Per più di un anno la sopravvivenza ha assunto un valore assoluto e tutte le energie sono state giustamente adoperate per salvare la vita, le vite. La sopravvivenza dei pazienti è stato l’imperativo obbligato dei medici Covid non la loro qualità della vita: i malati in ospedale, e nelle RSA, privati dalla possibilità di incontrare i familiari, di averli vicino anche nei momenti del trapasso, ne sono stati la testimonianza più cruda.

 

In secondo luogo, la pandemia ha reso di nuovo visibile la morte da noi meticolosamente rimossa o sfrattata. Davanti alla pandemia, anche la radicale limitazione dei diritti fondamentali è stata accettata senza discussioni. La vita è stata ridotta a puro processo biologico da ottimizzare, ha perso qualsiasi dimensione meta-fisica. La vita come pura sopravvivenza. La salute è diventata la “saturazione di O2”, ciò che si può misurare, contare. La nostra vita ridotta a processo biologico.

 

Molti pazienti anziani sono morti nel modo sbagliato. La lotta per la sopravvivenza si è contrapposta alle preoccupazioni per la buona vita. Non più abituati a considerare “la vita” la si è confusa con i “parametri”.

 

Il virus è stato lo specchio della nostra società e ci ha posto di fronte alle criticità irrisolte: la brutalità della malattia ha mostrato la fallacia di una medicina che ci vorrebbe immortali e l’importanza della dimensione affettiva del vivere, dei sensi e del senso, della spiritualità, dell’ineluttabilità della sofferenza.

 

È mia convinzione sia necessario riprendere ad accogliere il dolore, a ospitarlo e a elaborarlo, ad accettarlo a livello esistenziale. Molti medici continuano a fidarsi del loro sentire, del loro percepire gli altri secondo una modalità affettiva. Solo da un ascolto attento del sentire, con tutto ciò che esso ha di non ancora compreso, ma affettivamente percepito e inconsciamente presentito, può nascere un’autentica elaborazione dell’esperienza.

 

Ora, che abbiamo dovuto accettare morte e dolore, che abbiamo più strumenti ed esperienza per riflettere, dobbiamo calare nella prassi quotidiana, specialmente quella che riguarda le fragilità e la cronicità, le nozioni apprese evitando gli errori del passato e costi personali ingiustificabili. Abbiamo bisogno di storie, non solo di numeri.
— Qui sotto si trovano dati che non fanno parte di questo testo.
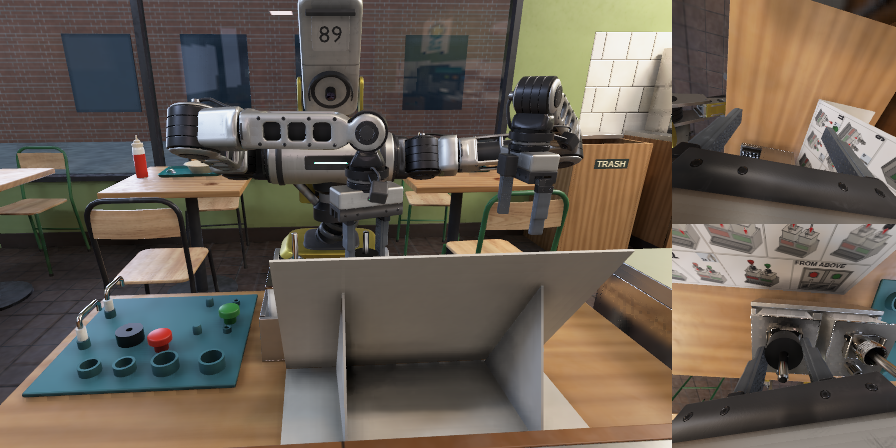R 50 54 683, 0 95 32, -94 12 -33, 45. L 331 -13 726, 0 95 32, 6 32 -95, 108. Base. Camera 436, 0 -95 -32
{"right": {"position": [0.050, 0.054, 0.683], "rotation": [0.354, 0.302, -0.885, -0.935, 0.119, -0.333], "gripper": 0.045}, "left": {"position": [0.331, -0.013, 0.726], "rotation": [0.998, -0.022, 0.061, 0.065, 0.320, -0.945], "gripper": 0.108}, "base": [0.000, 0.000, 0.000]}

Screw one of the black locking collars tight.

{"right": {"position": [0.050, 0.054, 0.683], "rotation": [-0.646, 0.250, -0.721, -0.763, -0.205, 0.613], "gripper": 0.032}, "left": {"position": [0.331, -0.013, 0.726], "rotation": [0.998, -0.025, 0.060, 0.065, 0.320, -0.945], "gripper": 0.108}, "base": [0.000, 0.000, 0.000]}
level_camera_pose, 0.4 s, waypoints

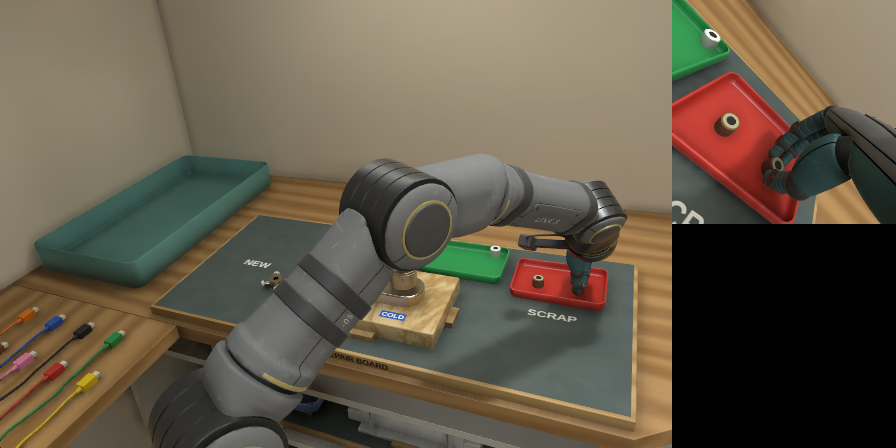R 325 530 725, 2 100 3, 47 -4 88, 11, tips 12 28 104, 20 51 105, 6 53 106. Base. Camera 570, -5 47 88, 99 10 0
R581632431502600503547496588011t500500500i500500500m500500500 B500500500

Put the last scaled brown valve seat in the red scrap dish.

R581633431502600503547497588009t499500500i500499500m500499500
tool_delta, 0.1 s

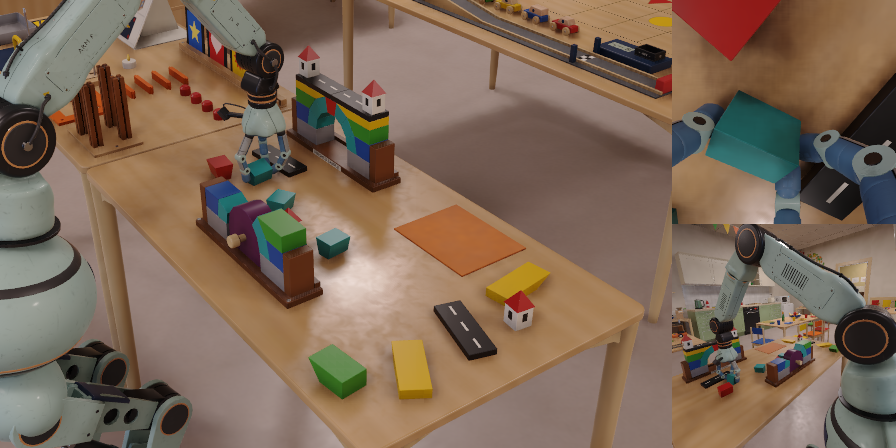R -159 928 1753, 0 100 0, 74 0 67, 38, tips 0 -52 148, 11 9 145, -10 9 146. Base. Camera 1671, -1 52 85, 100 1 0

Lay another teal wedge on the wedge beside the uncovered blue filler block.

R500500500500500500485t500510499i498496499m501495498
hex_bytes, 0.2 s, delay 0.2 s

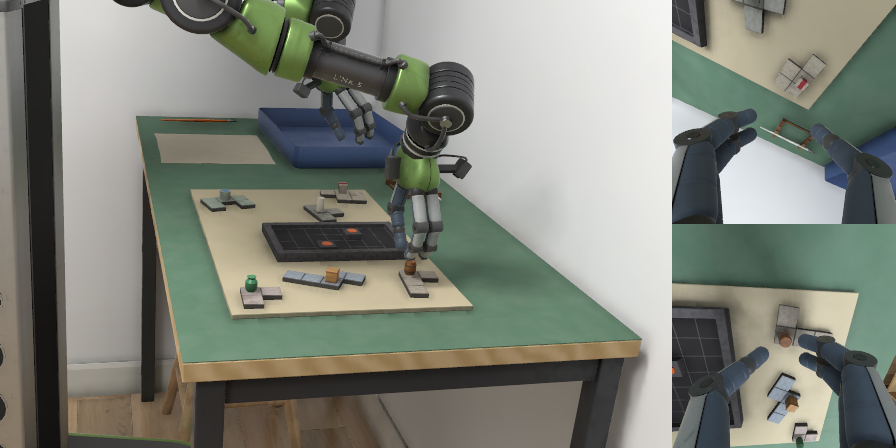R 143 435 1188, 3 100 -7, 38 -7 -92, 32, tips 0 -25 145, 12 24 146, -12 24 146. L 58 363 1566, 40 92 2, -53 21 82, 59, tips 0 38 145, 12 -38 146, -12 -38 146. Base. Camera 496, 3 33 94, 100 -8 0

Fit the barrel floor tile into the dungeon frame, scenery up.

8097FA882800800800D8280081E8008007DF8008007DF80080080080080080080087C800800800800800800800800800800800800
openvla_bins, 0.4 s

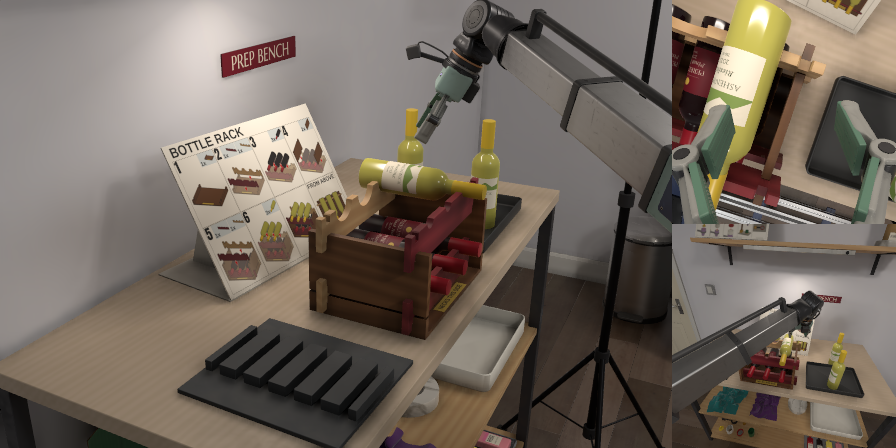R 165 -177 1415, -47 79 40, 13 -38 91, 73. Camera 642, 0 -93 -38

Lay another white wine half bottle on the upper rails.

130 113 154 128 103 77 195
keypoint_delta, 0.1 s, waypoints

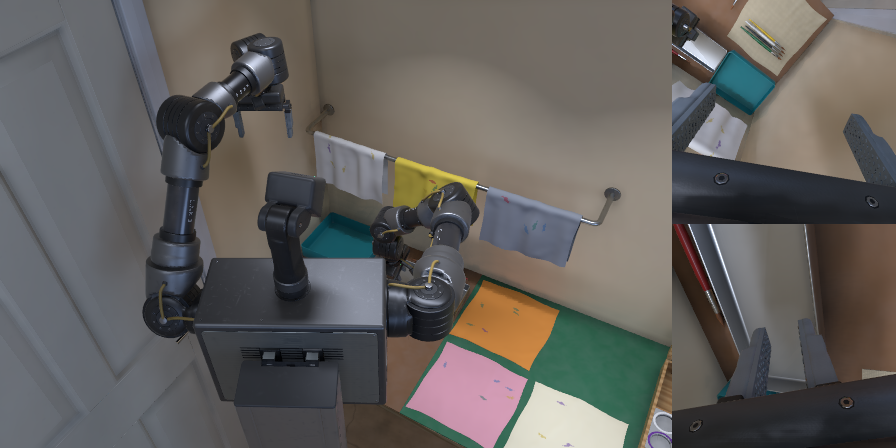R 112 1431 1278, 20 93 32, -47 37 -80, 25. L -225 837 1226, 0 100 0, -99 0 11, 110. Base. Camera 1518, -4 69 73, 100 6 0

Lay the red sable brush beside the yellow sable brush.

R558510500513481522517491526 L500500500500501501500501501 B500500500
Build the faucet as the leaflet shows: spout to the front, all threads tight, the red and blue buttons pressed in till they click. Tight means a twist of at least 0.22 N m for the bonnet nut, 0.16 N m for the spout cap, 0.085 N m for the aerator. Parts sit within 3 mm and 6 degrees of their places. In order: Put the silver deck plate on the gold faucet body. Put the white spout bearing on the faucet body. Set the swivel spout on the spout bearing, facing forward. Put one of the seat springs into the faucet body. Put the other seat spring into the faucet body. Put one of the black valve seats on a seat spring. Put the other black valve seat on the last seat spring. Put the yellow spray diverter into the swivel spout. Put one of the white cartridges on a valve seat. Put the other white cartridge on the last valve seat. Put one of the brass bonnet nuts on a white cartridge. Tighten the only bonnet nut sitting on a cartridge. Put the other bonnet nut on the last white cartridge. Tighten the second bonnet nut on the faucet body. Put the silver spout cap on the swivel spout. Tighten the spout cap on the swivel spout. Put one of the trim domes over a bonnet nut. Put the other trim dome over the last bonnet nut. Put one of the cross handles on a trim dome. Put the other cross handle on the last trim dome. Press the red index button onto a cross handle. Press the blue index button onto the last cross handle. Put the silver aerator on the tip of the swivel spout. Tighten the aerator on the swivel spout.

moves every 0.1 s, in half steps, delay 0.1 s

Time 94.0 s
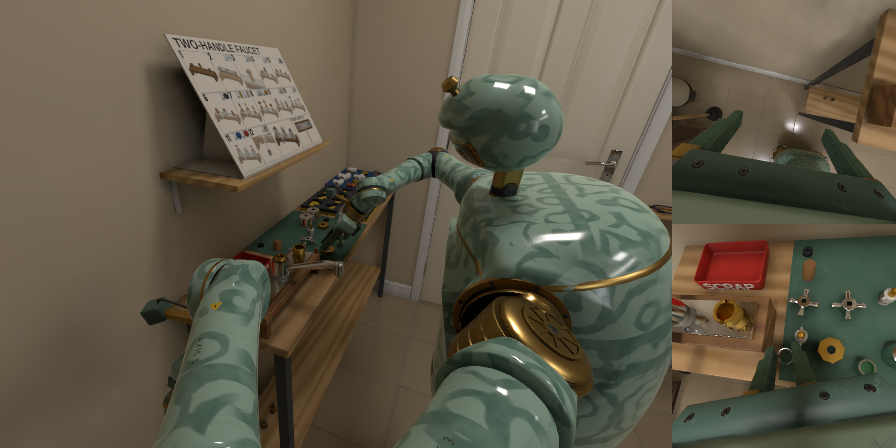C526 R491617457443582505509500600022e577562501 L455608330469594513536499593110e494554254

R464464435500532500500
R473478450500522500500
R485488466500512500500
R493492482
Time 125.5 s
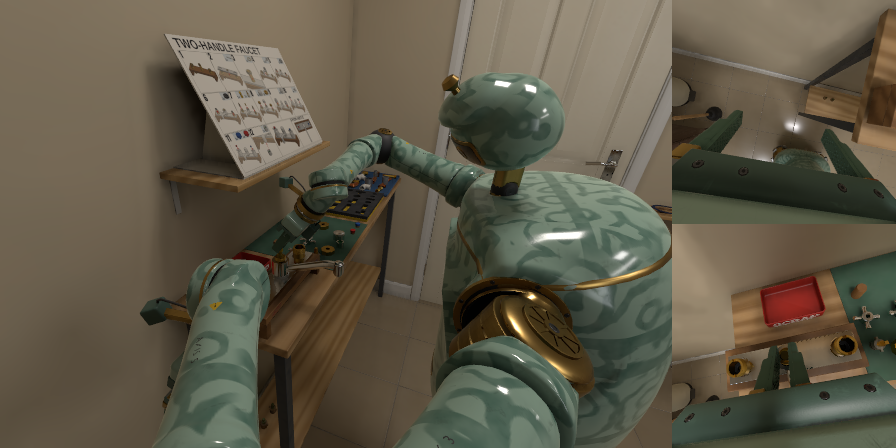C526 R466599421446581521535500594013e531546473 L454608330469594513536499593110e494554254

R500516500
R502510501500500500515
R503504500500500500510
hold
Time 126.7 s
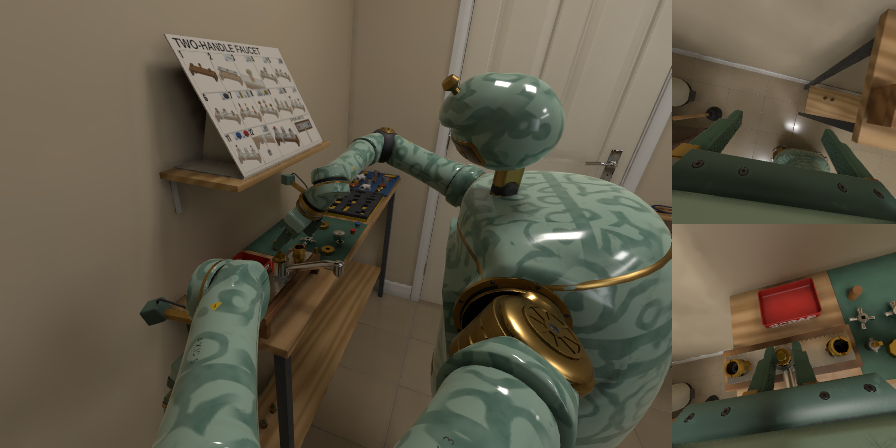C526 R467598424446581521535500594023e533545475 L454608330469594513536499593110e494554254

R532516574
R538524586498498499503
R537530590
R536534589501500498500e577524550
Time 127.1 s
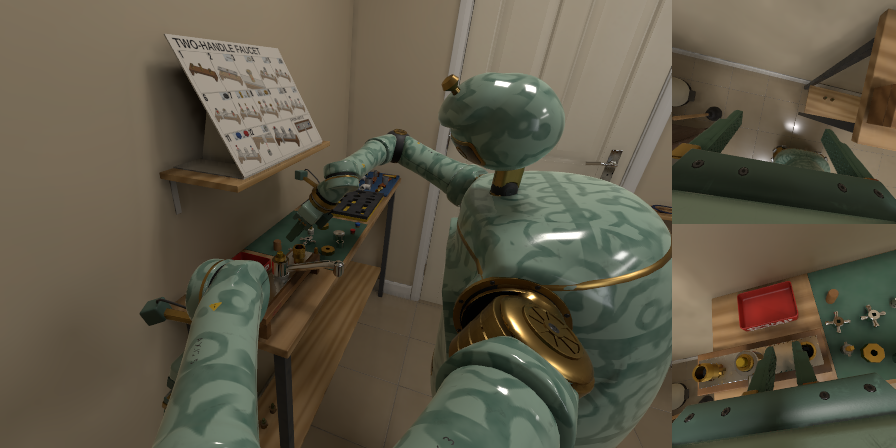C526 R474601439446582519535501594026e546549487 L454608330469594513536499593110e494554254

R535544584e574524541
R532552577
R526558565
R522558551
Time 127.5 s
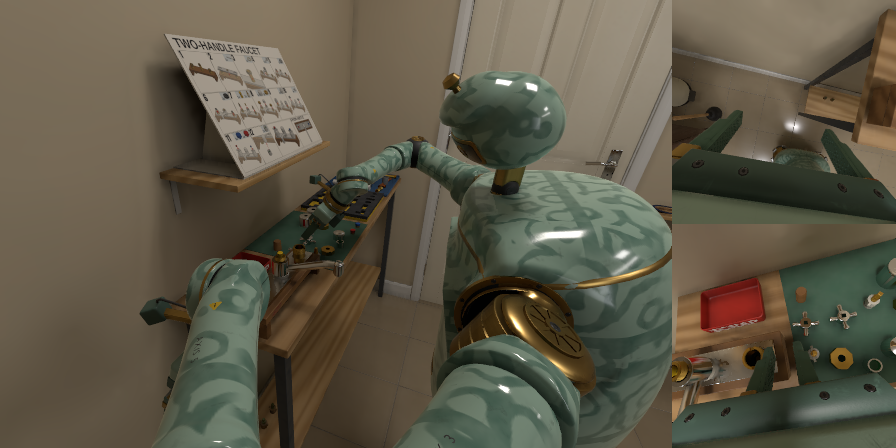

Nel lungo termine potrebbero trarne vantaggio la nostra capacità empatica, la nostra prassi clinica e le nostre modalità assistenziali.

 

“Adesso che so di avere un cancro alla prostata, diffuso ai nodi linfatici e alle ossa, cosa voglio in un dottore? direi che voglio un dottore che sia un «lettore puro» della malattia e un buon critico della medicina. Mi aggrappo alla mia fede nella critica letteraria, la disciplina principale della mia vita. Inoltre mi piacerebbe un dottore che fosse non solo un eccellente medico del fisico ma anche un po’ del metafisico. Qualcuno che sappia curare il corpo e l’anima. C’è un sé fisico che è ammalato, e c’è un sé metafisico che è ammalato. Quando moriamo la nostra filosofia muore con noi. Per questo voglio qualcuno che abbia un penchant per la metafisica a tenermi compagnia. Per avere accesso al mio corpo il mio dottore deve arrivare al mio carattere. Deve passare attraverso la mia anima – non solo attraverso il mio ano. Quella è la porta di servizio della mia personalità” (Broyard, 2008).

 

La pandemia ha fatto emergere criticità non più sostenibili e messo le premesse di cambiamenti radicali per una professione che possa continuare a curare il fisico non più dimenticando il metafisico.
Non credo succederà, però mi piace pensarlo.

Bibliografia

Asioli F. (2019), La relazione di cura. Difficoltà e crisi del rapporto medico-paziente, Franco Angeli.
Broyard A. (2008), La morte asciutta, BUR.
Guardini R. (1993), Ritratto della malinconia, Morcelliana.
Han B. (2021), La società senza dolore. Perché abbiamo bandito la sofferenza dalle nostre vite, Einaudi.
Rozzini R. (2020), Un ospedale in trincea, Morcelliana- Scholé.